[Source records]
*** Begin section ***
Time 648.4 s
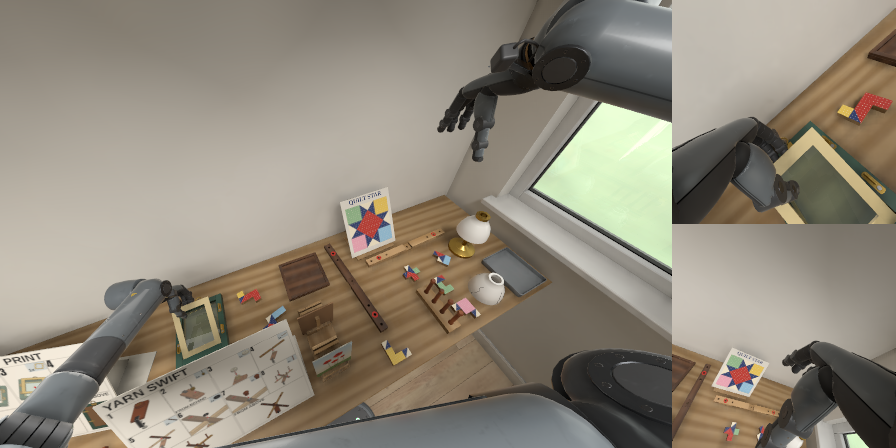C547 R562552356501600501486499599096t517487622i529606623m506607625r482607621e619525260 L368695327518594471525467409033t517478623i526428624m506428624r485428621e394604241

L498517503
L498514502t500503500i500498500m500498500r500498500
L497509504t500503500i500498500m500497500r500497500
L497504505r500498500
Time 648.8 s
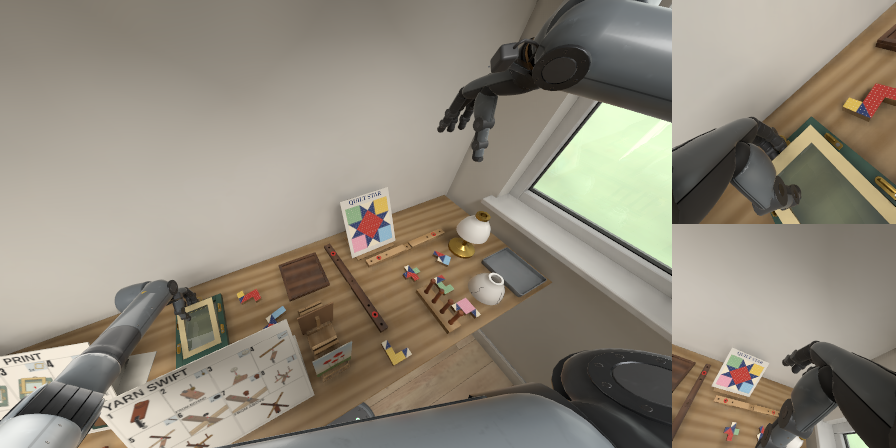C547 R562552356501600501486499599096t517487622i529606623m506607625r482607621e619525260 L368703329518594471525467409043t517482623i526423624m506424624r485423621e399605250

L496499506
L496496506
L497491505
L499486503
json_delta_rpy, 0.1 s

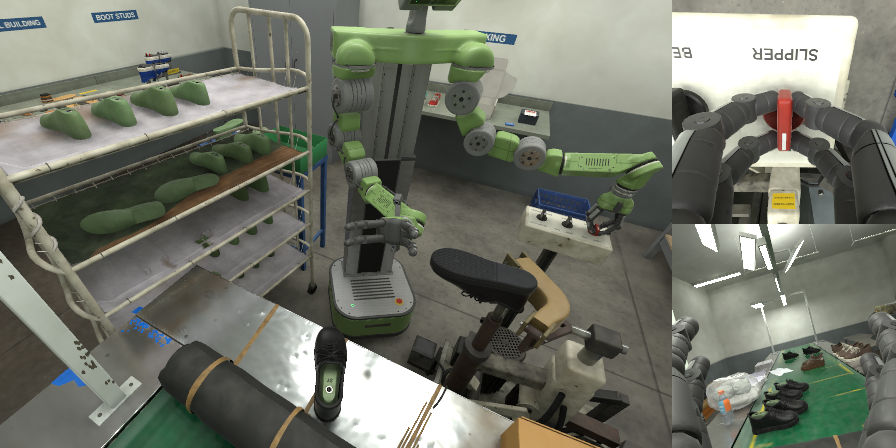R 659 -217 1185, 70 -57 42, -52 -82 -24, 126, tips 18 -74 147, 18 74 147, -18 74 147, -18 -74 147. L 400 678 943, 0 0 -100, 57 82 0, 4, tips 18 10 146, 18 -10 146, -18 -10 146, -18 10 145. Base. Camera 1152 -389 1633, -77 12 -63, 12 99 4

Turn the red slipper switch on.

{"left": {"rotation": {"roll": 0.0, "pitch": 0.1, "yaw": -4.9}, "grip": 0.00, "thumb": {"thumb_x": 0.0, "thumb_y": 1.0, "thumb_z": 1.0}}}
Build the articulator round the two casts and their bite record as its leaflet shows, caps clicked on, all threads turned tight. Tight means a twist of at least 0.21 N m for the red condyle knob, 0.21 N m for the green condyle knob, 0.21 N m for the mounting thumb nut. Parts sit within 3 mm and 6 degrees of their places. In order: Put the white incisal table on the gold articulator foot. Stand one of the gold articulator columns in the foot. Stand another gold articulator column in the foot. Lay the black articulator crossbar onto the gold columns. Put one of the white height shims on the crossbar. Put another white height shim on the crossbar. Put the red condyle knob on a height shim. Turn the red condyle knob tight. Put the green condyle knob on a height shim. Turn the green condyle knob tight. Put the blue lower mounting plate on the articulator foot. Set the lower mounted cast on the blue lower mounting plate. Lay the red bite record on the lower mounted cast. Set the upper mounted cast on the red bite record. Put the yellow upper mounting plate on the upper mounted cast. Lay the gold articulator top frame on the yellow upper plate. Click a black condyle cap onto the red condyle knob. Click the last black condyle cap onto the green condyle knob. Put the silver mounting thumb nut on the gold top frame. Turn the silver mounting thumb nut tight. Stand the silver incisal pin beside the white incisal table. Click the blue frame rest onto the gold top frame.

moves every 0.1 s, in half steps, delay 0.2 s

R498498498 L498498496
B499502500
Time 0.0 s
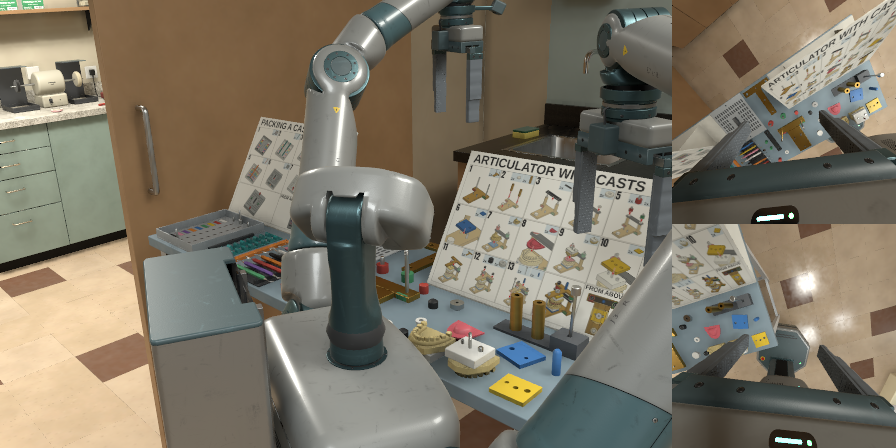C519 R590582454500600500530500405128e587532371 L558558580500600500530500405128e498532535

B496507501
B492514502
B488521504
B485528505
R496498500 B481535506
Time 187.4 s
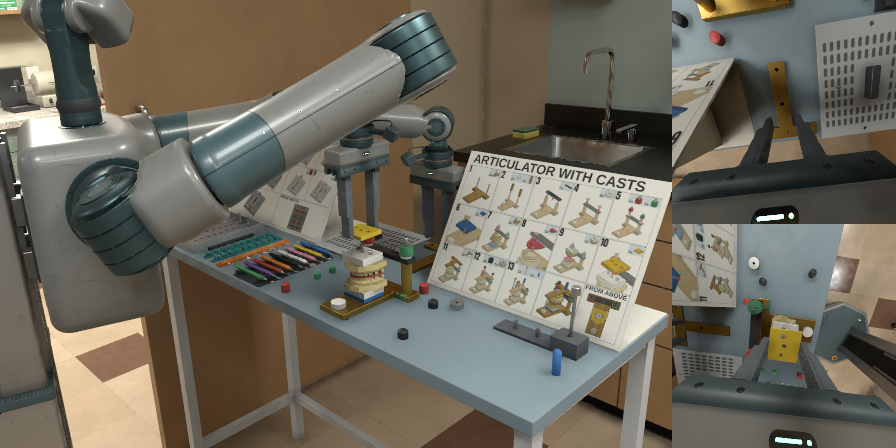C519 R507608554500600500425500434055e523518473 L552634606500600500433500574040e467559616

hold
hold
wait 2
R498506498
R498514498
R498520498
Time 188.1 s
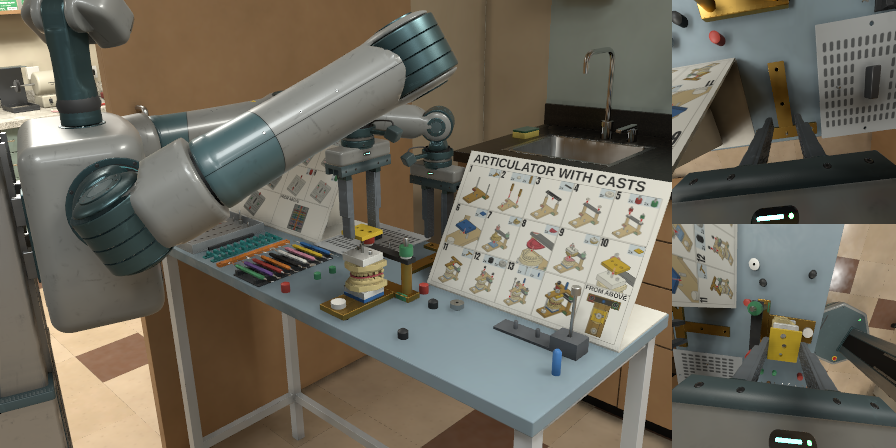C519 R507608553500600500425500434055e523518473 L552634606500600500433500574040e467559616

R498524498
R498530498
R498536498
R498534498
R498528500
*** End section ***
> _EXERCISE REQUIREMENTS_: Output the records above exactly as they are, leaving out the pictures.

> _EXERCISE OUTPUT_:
Time 648.4 s
C547 R562552356501600501486499599096t517487622i529606623m506607625r482607621e619525260 L368695327518594471525467409033t517478623i526428624m506428624r485428621e394604241

L498517503
L498514502t500503500i500498500m500498500r500498500
L497509504t500503500i500498500m500497500r500497500
L497504505r500498500
Time 648.8 s
C547 R562552356501600501486499599096t517487622i529606623m506607625r482607621e619525260 L368703329518594471525467409043t517482623i526423624m506424624r485423621e399605250

L496499506
L496496506
L497491505
L499486503
json_delta_rpy, 0.1 s

R 659 -217 1185, 70 -57 42, -52 -82 -24, 126, tips 18 -74 147, 18 74 147, -18 74 147, -18 -74 147. L 400 678 943, 0 0 -100, 57 82 0, 4, tips 18 10 146, 18 -10 146, -18 -10 146, -18 10 145. Base. Camera 1152 -389 1633, -77 12 -63, 12 99 4

Turn the red slipper switch on.

{"left": {"rotation": {"roll": 0.0, "pitch": 0.1, "yaw": -4.9}, "grip": 0.00, "thumb": {"thumb_x": 0.0, "thumb_y": 1.0, "thumb_z": 1.0}}}
Build the articulator round the two casts and their bite record as its leaflet shows, caps clicked on, all threads turned tight. Tight means a twist of at least 0.21 N m for the red condyle knob, 0.21 N m for the green condyle knob, 0.21 N m for the mounting thumb nut. Parts sit within 3 mm and 6 degrees of their places. In order: Put the white incisal table on the gold articulator foot. Stand one of the gold articulator columns in the foot. Stand another gold articulator column in the foot. Lay the black articulator crossbar onto the gold columns. Put one of the white height shims on the crossbar. Put another white height shim on the crossbar. Put the red condyle knob on a height shim. Turn the red condyle knob tight. Put the green condyle knob on a height shim. Turn the green condyle knob tight. Put the blue lower mounting plate on the articulator foot. Set the lower mounted cast on the blue lower mounting plate. Lay the red bite record on the lower mounted cast. Set the upper mounted cast on the red bite record. Put the yellow upper mounting plate on the upper mounted cast. Lay the gold articulator top frame on the yellow upper plate. Click a black condyle cap onto the red condyle knob. Click the last black condyle cap onto the green condyle knob. Put the silver mounting thumb nut on the gold top frame. Turn the silver mounting thumb nut tight. Stand the silver incisal pin beside the white incisal table. Click the blue frame rest onto the gold top frame.

moves every 0.1 s, in half steps, delay 0.2 s

R498498498 L498498496
B499502500
Time 0.0 s
C519 R590582454500600500530500405128e587532371 L558558580500600500530500405128e498532535

B496507501
B492514502
B488521504
B485528505
R496498500 B481535506
Time 187.4 s
C519 R507608554500600500425500434055e523518473 L552634606500600500433500574040e467559616

hold
hold
wait 2
R498506498
R498514498
R498520498
Time 188.1 s
C519 R507608553500600500425500434055e523518473 L552634606500600500433500574040e467559616

R498524498
R498530498
R498536498
R498534498
R498528500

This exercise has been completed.